Castillo-Garit Juan A, Marrero-Ponce Yovani, Escobar Jeanette, Torrens Francisco, Rotondo Richard
Applied Chemistry Research Center, Central University of Las Villas, Santa Clara, 54830, Villa Clara, Cuba.
Chemosphere. 2008 Sep;73(3):415-27. doi: 10.1016/j.chemosphere.2008.05.024. Epub 2008 Jul 1.

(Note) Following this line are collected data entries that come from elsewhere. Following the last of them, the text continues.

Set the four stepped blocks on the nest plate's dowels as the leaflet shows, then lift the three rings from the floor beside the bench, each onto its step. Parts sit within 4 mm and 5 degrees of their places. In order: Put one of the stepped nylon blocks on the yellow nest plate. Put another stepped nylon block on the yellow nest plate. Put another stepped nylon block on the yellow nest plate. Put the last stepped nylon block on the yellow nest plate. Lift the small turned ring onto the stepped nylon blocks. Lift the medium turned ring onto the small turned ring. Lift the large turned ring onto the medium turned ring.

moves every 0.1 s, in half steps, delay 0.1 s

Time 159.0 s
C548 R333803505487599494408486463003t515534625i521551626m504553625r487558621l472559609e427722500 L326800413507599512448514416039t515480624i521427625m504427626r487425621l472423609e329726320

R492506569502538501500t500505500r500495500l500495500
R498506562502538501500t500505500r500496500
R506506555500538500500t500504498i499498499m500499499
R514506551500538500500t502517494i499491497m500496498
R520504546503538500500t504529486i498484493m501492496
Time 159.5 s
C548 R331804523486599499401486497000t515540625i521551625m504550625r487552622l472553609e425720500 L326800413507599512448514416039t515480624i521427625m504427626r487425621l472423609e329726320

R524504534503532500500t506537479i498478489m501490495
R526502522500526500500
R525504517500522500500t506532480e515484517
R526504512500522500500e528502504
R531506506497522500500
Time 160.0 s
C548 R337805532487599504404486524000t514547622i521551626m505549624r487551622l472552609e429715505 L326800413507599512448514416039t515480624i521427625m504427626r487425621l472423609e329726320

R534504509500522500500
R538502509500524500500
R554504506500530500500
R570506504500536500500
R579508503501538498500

The main aim of the study was to develop quantitative structure-activity relationship (QSAR) models for the prediction of aquatic toxicity using atom-based non-stochastic and stochastic linear indices. The used dataset consist of 392 benzene derivatives, separated into training and test sets, for which toxicity data to the ciliate Tetrahymena pyriformis were available. Using multiple linear regression, two statistically significant QSAR models were obtained with non-stochastic (R2=0.791 and s=0.344) and stochastic (R2=0.799 and s=0.343) linear indices. A leave-one-out (LOO) cross-validation procedure was carried out achieving values of q2=0.781 (scv=0.348) and q2=0.786 (scv=0.350), respectively. In addition, a validation through an external test set was performed, which yields significant values of Rpred2 of 0.762 and 0.797. A brief study of the influence of the statistical outliers in QSAR's model development was also carried out. Finally, our method was compared with other approaches implemented in the Dragon software achieving better results. The non-stochastic and stochastic linear indices appear to provide an interesting alternative to costly and time-consuming experiments for determining toxicity.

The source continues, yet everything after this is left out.